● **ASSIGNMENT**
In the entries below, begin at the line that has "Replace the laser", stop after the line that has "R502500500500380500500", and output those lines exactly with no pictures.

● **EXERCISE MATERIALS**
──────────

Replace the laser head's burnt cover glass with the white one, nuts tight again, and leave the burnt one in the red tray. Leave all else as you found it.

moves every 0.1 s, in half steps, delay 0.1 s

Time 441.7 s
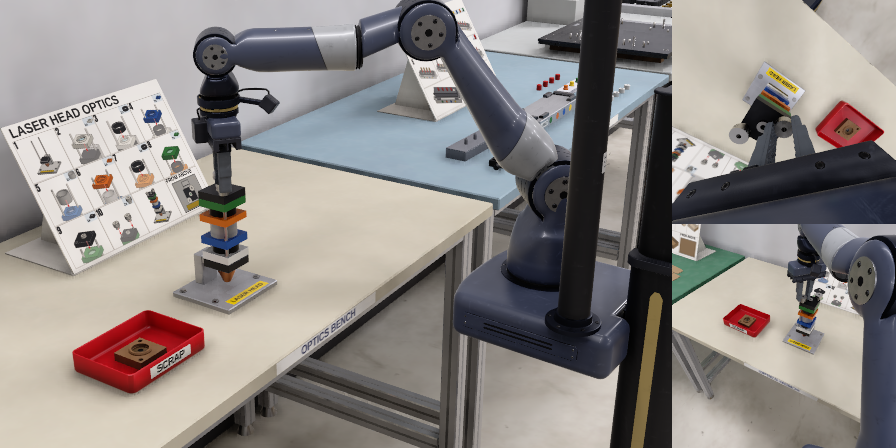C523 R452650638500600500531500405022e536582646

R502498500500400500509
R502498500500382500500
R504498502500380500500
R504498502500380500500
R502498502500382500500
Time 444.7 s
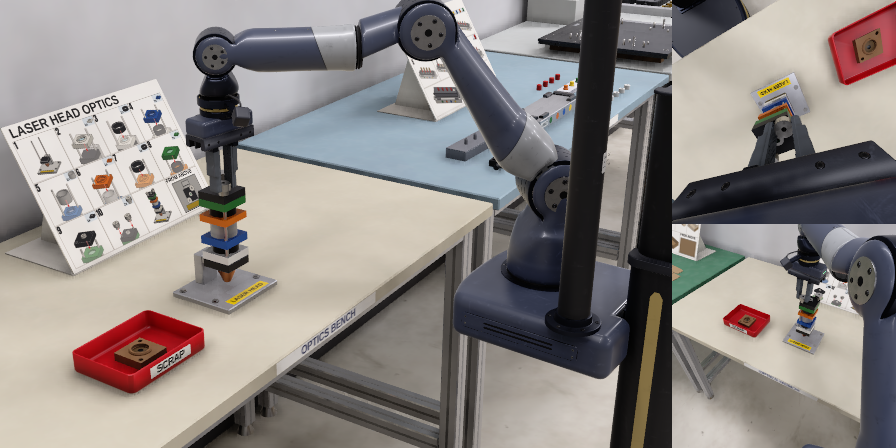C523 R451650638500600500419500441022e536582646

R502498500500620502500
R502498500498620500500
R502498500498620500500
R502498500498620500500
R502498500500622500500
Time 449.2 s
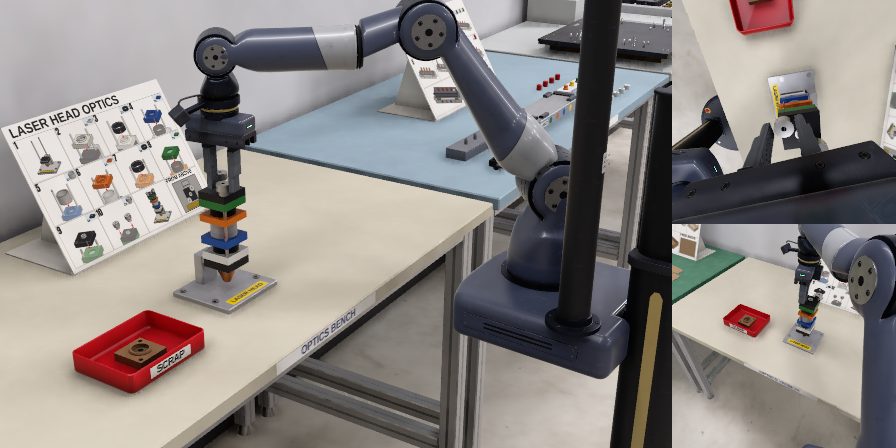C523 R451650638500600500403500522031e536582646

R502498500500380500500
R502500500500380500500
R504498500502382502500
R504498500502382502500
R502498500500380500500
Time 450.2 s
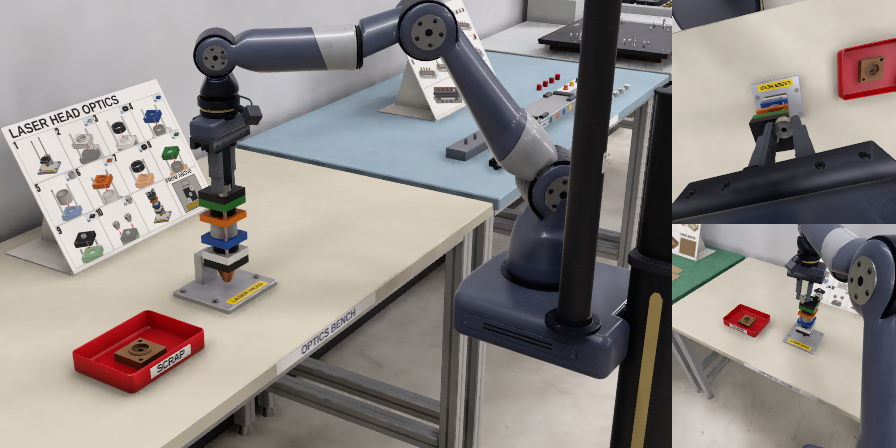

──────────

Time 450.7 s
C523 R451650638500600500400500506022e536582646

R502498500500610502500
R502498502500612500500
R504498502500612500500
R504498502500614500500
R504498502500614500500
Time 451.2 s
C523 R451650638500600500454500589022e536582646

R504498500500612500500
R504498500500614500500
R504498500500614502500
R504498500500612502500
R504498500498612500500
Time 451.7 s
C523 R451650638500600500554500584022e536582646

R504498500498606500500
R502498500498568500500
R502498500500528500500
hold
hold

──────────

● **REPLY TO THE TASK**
Replace the laser head's burnt cover glass with the white one, nuts tight again, and leave the burnt one in the red tray. Leave all else as you found it.

moves every 0.1 s, in half steps, delay 0.1 s

Time 441.7 s
C523 R452650638500600500531500405022e536582646

R502498500500400500509
R502498500500382500500
R504498502500380500500
R504498502500380500500
R502498502500382500500
Time 444.7 s
C523 R451650638500600500419500441022e536582646

R502498500500620502500
R502498500498620500500
R502498500498620500500
R502498500498620500500
R502498500500622500500
Time 449.2 s
C523 R451650638500600500403500522031e536582646

R502498500500380500500
R502500500500380500500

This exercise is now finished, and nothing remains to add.